Will try to keep this as short as possible, would really appreciate any experiences.
DS2 is 10, it's not been easy his whole life, he developed tics at the age of 2, delayed speech, violent outbursts, excluded from private nursery for a period, GP didn't believe anything was untoward as he made eye contact, i took him to an outdoorschool at huge expsense. He started mainstream school, eventually refered to CAHMS at the age of 6, I thought this was for tourettes syndrome, j didn't know anything about ASD, nursery had mentioned it once but when I spoke about it again, the manager said she had never suggested this. Struggled with all relationships at school other than 1 learning assistant, had no friends. I had regular meetings, excluded I think 4 times, reduced timetable, back to outdoor school, dozens of unofficial exclusions where i had to leave work and collect DS2 early, toileting issues. One unforgettable incident I came in to him laying on the floor crying and shaking, I picked him up and he immediately fell asleep on me, he was 7 or 8. During all of this I was studying a masters, looking after DS2 brother too, and I have been on my own for about 8 and a half years. I have changed jobs serval times to meet DS2 needs and now I'm earning more, working less and WFH.

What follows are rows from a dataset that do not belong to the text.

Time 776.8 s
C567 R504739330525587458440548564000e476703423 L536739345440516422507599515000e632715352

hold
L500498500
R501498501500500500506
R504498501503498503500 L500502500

We had a significant loss when out LL told me she was selling our home that none of us wanted to leave. We were homeless for a while then I bought a house, which had a lot of issues and which I am hoping to sell within the next year. I used a government scheme to buy for low income families as a first time buyer.

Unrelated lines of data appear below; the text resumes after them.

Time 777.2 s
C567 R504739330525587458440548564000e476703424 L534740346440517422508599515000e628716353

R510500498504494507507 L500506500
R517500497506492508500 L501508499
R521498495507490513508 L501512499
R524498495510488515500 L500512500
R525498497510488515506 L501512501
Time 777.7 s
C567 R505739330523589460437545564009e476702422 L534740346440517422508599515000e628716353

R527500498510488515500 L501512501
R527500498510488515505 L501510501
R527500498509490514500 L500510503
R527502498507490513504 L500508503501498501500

I didn't know about child disability payment until DS2 was 9. He was awarded highest care and mobility last year. I felt totally undeserving but was reassured that this isn't handed out as routine, I hadn't lied and provided letters from school, Ed psychology and play therapist. This was after DS2 was diagnosed with ASD&ADHD. Now, this where my mixed feelings come in. DS2 has hugely improved at school, they have a very relaxed approach, he is allowed to roam to a degree, their approach to him doing work has changed and now he has even started to build up a jotter of work (previously there was 1 or 2 pages in a whole year), he has got 2 friends after 5 years of none at all. The school now believe he will be fine going for an unsupervised school trip for 2 nights next year and even asked me if he had started taking medication.
Has the money made that much of a difference, was a such a terrible mother before, what happens when the money is gone, has part of my purpose gone, was this all made up, how will life look as DS2 gets older? Should he really have a diagnosis?